Tablo 6.   1971-1981 Yıllarında Türkiye' den Biyolojik Abstraktlara Geçen Kan ve Doku Sıvısı ile İlgili Çalışmaların Yapıldığı Adresler.

        TARTIŞMA

Bir memleketin bilimsel potansiyeli ve dünya bilim alanındaki yeri uluslar arası bilime katkısı ile ölçülür. Böyle bir ölçümü yapmak için iki önemli yol bulunmaktadır.

1. Uluslararası   Abstraktlara geçen çalışma sayısını bulmak.

2. Science Citationn Index (SCI)' te site edilen araştırıcıları ve araştırmaların yapıldığı  adresleri tespit etmek .

            Sitasyonda daha fazla sübjektiflik olabileceği düşünülerek bu çalışmada birinci yol tercih edildi. Elde edilen sonuçlara göre Türkiye Biyolojik Abstraktlara beklenenden çok daha az çalışma vermiştir. Daha önce yaptığımız bir çalışma (3) ile SCI' e göre yapılan çalışmalarda (4)' da benzer sonuçlar elde edilmiştir.

            Fizyolojik bilimler alanındaki cılız ve yetersiz durumumuzun birçok sebebi olduğuna inanmaktayız. Bu sebepler şöyle sıralanabilir.

1.      İnanç : Türkiye' de yetkililerin temel fen ve sağlık bilimlerinin çok önemli olduğuna dair tam bir inanca sahip oldukları şüphelidir. Bu hususu en büyük sebeplerden biri olarak görüyoruz.

2.      Araştırıcı Sayısının Yetersiz Oluşu : Türkiye' de akademik personel sayısı veya bakanlıklara bağlı kurumlardaki araştırıcı sayısı değil gerçek anlamda araştırıcı sayısının çok az olması diğer önemli bir sebeptir (3).

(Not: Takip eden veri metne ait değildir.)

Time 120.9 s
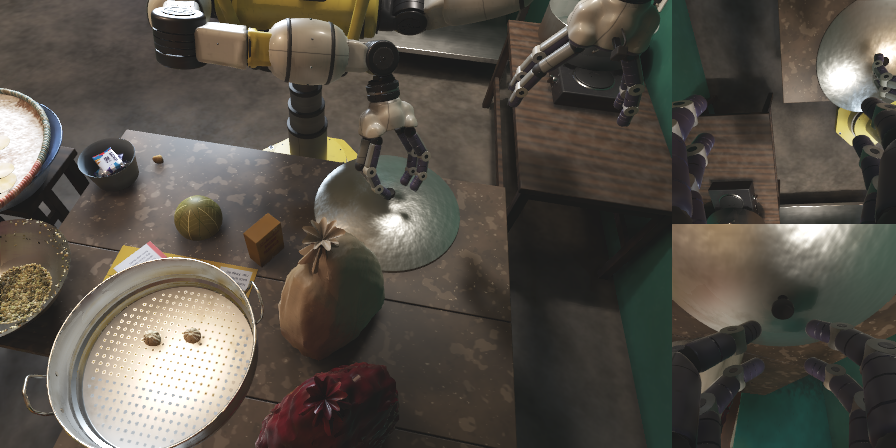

3.      Yayın Politikasının Yetersiz oluşu : Türkiye' de hemen her fakülte, enstitü, bilim kuruluşu hatta bazı hastane ve meslek organizasyonu birer dergi çıkarmaktadır. Bu neşriyatın yaşayıp yayılması için   çok büyük paralar harcanmaktadır. Fakat bunlardan çok azı dünya bilim çevreleri tarafından duyulmakta, izlenmekte ve abstraktlara alınmaktadır. Şu kadar yayınım var diye sevinen birçok kimse çalışmalarını bu yayınladığı şehrin ötesinde bile duyulmayan dergilerde neşrettirmektedir. Bu tip ilmi dergilerin ya kapatılması veya sadece haber bültenleri şeklinde devam ettirilmesi ve bu dergilerde çıkan yazıların yayın listelerine alınmaması gerekir.

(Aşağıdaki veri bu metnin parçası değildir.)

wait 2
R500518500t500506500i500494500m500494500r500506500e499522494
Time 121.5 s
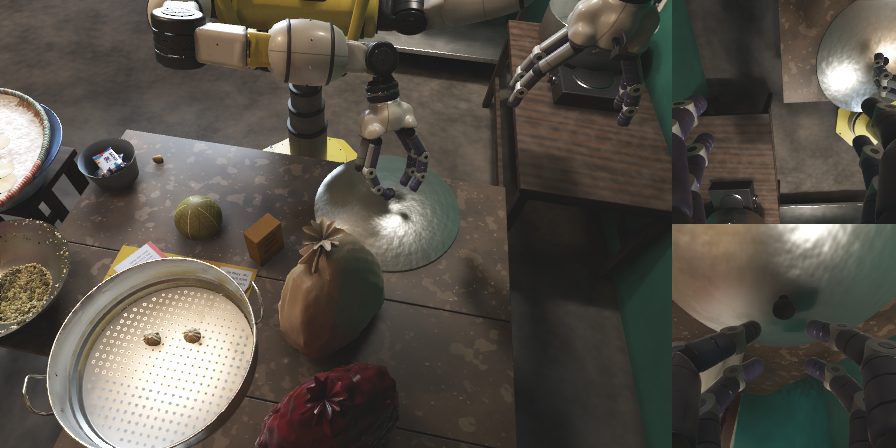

En acil laboratuar araç-gerecini alamayan kurumlarda milyonlarca lira bu dergilere harcanmakta ve neticede "yayınım var" diye adeta birbirimizi kandırmaktayız. Ayrıca Türkiye' de yapılan kongrelerde sunulan bildirilerin ne kadarının abstraktlara geçebilen yayın haline geldiği araştırmaya değer bir konudur.

4.      Laboratuar - Araç ve Gereç Eksikliği (Yani para yetersizliği).

5.      Bilim atmosferinin yetersiz oluşu.

6.      Üstün, geçerli ve uygulanan bir bilim politikasının olmayışı.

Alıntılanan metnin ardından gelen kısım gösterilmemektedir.